New Zealand-born Taukiri Christopher Keen, 20, pleaded guilty in the Queensland Supreme Court yesterday to the attempted murder of James Gilders at the Old Boggo Road jail in October 2005.
The Brisbane court heard Keen and Mr Gilders had been friends for about 2 1/2 years but the friendship soured when Keen began to suspect Mr Gilders of sleeping with his girlfriend.
After meeting him in the Brisbane CBD on the day of the offence, Keen suggested they visit the jail site. Prosecutor Michael Lehane told the court the pair travelled by train with another man to the old prison site, gaining entry by scaling a series of walls.

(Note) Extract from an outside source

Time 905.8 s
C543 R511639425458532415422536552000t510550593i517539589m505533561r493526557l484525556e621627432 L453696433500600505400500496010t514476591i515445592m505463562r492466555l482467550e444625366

The court was told that once inside the former jail, Keen announced: "Welcome to jail, there is no way out, there are walls all around us." He later told police he had intended to kill Mr Gilders before travelling to the prison.
About 30 minutes later the group decided to leave. The third man left first and Keen asked Mr Gilders to lift him up.
However, when Mr Gilders bent down, Keen stabbed him in the neck, knocked him to the ground, dropped a large rock on his head twice and stabbed him again. When he had finished the attack, Keen asked Mr Gilders if he was dead yet, to which Mr Gilders responded: "Not even close, brother." He got to his feet and the pair shook hands before Keen left the badly injured Mr Gilders to make his own way out.
Mr Gilders called an ambulance and was taken to the Princess Alexandra Hospital where he was treated for a broken jaw and stab wounds to his neck.
However, he did not make a complaint and the incident did not come to police attention until Keen confessed while police where interviewing him about other incidents in January 2006.
He also claimed to have killed several homeless people and buried their bodies, but there was no evidence to support his claim.
Justice Ann Lyons noted Keen had "gone off the rails" at a young age after joining gangs in New Zealand when he was 13. He witnessed a murder at 14, which resulted in him being diagnosed with post-traumatic stress disorder and served his first period of juvenile detention at 15.
After moving to Australia, he fathered a child at 16 and had remained unemployed and had not attended school since his arrival.
Justice Lyons sentenced Keen to nine years' jail but ordered he be eligible for parole after 4 1/2 years.
Taking into account the time he has already served awaiting trial, he will be eligible for release in July 2010.